We have a device called "Generic Serial Device" to make it easy to add support for these devices. Add the device to the system just like normal, as explained Control a TV or cable/satellite box. Click the "Advanced" button on the A/VB equipment page to view the device settings, and click the view button next to the device template. Checked the box "Implements DCE", and put this in the command line: Generic_Serial_Device
Now on the A/V equipment page click the "IR/GSD codes" button. Add the commands you want to support just like you would for infrared equipment as explained Control regular A/V equipment. The only difference is that instead you'll be entering the data to send the device to execute the command, or Ruby snippets. Ruby as a simple programming language, yet pretty powerful and flexible. Some simple devices do not have a structured command protocol, you simply send them the string of data to execute a command. For example, click Advanced, Device Templates, Manufacturer: Denon, Category: A/V - Amps/receivers, Model: AVC-A1SRA (RS232), and click "Edit". Under "Infrared Groups", click the "Edit Commands" next to "Denon AVR/AVC protocol #1300". This is a simple protocol--no programming was required. To turn the device off you send it PWSTANDBY follwed by a carriage return. You'll see the syntax is: <$"PWSTANDBY\r"$> where <$"XXX"$> sends XXX to the device, and \r sends a carriage return. You'll see a little snippet of Ruby code for the "On" command. Since we wanted to always unmute the receiver when we turn it on, so it starts in a known state, we need to send PWON followed by MUOFF, but with a 2 second delay in between. While some technical skills are required to setup a serial device, you'll see this is much easier than requiring device drives to be written in C++ or other some other programming language.

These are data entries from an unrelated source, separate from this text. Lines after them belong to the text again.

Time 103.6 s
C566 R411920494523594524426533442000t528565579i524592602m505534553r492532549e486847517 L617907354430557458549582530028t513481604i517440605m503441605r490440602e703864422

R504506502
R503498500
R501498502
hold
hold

Some devices are not so simple and they require a more complicated command protocol including checksums and so on.. For this you'll need to use Ruby. Refer to other similar GSD devices to see how it is done, or contact LinuxMCE to get assistance from one of our programmers.
How to use it
Just add a media scenario for the device, as explained Control a TV or cable/satellite box
Programmer's guide
The Ruby snippets used by GSD are stored in the InfraredGroup_Command table in the pluto_main, just like Infrared Codes. Also, if you leave "Share my codes" box checked, the GSD codes will be shared too. The logic for determining what GSD codes each device uses is in Infrared_Plugin. The command is Get Infrared Codes--exactly the same like retrieving infrared codes. The GSD (see src/Generic_Serial_Device) is a C++ DCE device that includes an embedded Ruby engine. Whenever it receives a command it forwards it to the Ruby processor. The intent is to have a very light way that non-programmers can add support for the thousands of generic serial devices out there.